Hadoop designed to solve issues impossible for the traditional commercial tools
In the first summary part of my blog series I opened background of the big data tools. We discussed how the different components originally born to solve issues more challenging than traditional enterprise IT architects and operators even wanted to think. Therefore I claim that Hadoop tools are extremely well designed and have excellent features for almost every company.
Before going more into the details, let’s get back to history of big data. Roughly twenty years ago internet startups found a low cost and open source software to build their services. On the high level the main difference was economics behind them and pretty much made the internet boom possible. Like I mentioned earlier, suddenly you didn’t need to have a significant funding to set-up an IT or internet company.
However, these open source tools pretty much copied the functionality of commercial tools. As examples, the Linux operating system on the low cost commodity intel servers took their place in the servers. We Finns where proud about MySql as the de facto open source database among the PostgreSQL. Similarly the Apache web server became the standard to run static html- and php-pages. If you needed a full scale java-application server Jboss was available for free etc. From the architectural and functional point of view there was not major difference between the open source and commercial tools, though.

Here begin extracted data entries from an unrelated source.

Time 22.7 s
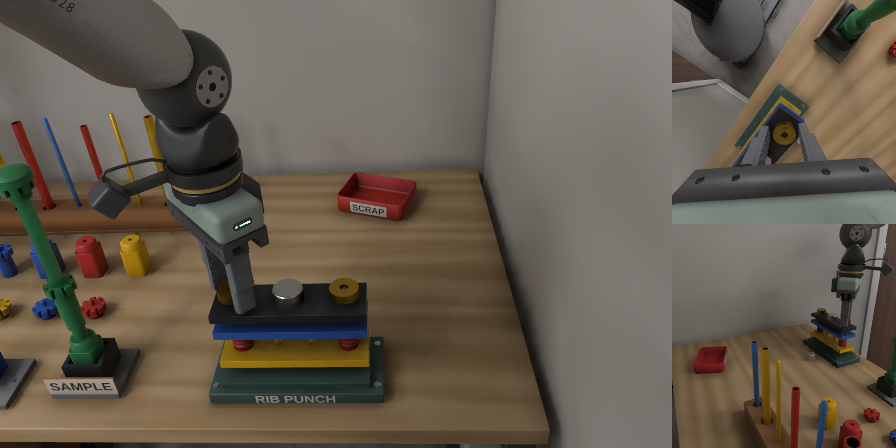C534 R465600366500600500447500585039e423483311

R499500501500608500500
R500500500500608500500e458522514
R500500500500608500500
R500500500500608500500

The new era of internet and the new infrastructural components running it did not change dramatically the enterprise software sector and economic of it, either. Majority of enterprise software vendors started to use the same open source software components embedded into their products – like providing MySql as an embedded free repository database option or embedded Apache tomcat as application server instead of building their completely own ones. As 95% of added value still came from their proprietary code and professional services tightly bound to it, the business logic of enterprise software has been pretty much the same until these days.
But change is happening now. Under the shadows these new internet companies grew faster than we had ever seen. Quickly they run into overwhelming technological challenges, which the traditional software tools, commercial or open source, never needed to tackle. The new comers needed to invent how to provide almost 100% automated service 24/7/365. They needed capability to add hardware, upgrade platform software versions and develop application further without any kind of downtime ever. This means that you need 100% fault to tolerance, no single point of failures, software capable for rolling upgrades, an excellent monitoring and automated management from few servers to thousands of servers with a minimal labor. Amount of data managed can be 100 or 10000 times bigger than in a traditional large enterprise. 24/7 solutions do not have “a night time” for the batch jobs and software need to scale linearly as you add hardware. Some of the start-ups found solutions for these issues and as results we have Facebook, Yahoo, Linked-in, Twitter etc.
Let’s take a few examples how certain Hadoop tools are different from the traditional ones. For example the traditional databases can be clustered, but a cluster of dozens servers is already very large. The replication of data among the servers is done on software layer. At the same time a traditional database locks rows and even whole table at the time of updates and deletes. As the result the maximal cluster size is very limited. To resolve the issue Yahoo created a completely new kind of file system (HDFS) – way files are stored on the disk. This file system is “distributed” so the “operating system” of Hadoop already makes same data files available on multiple servers. The method is completely license free. Traditionally the same result has required an expensive hardware and still it does not scale for clusters of thousands servers like the HDFS-file system method. About at the same time Google invented a new way for going efficient parallel processing on large amount of servers – the Map Reduce language mentioned in the previous blog. Map Reduce can also do more complex processing than SQL and the processed data can be even unstructured (like text or photos). Together HDFS and Map Reduce provided way to do advanced querying and processing of extremely massive amounts of data. As Yahoo and Google where tackling with the batch processing of the data, LinkedIn had challenges to integrate all of their system in real-time and batches. They ended up moving to a completely real-time architecture and developing own messaging software for it – Kafka. The main difference is superior throughput compared to traditional messaging servers. Kafka can also store messages exceptionally long – default setting being seven days. These companies shared the code with each other. Also others joined in and the Hadoop project was born under Apache organization.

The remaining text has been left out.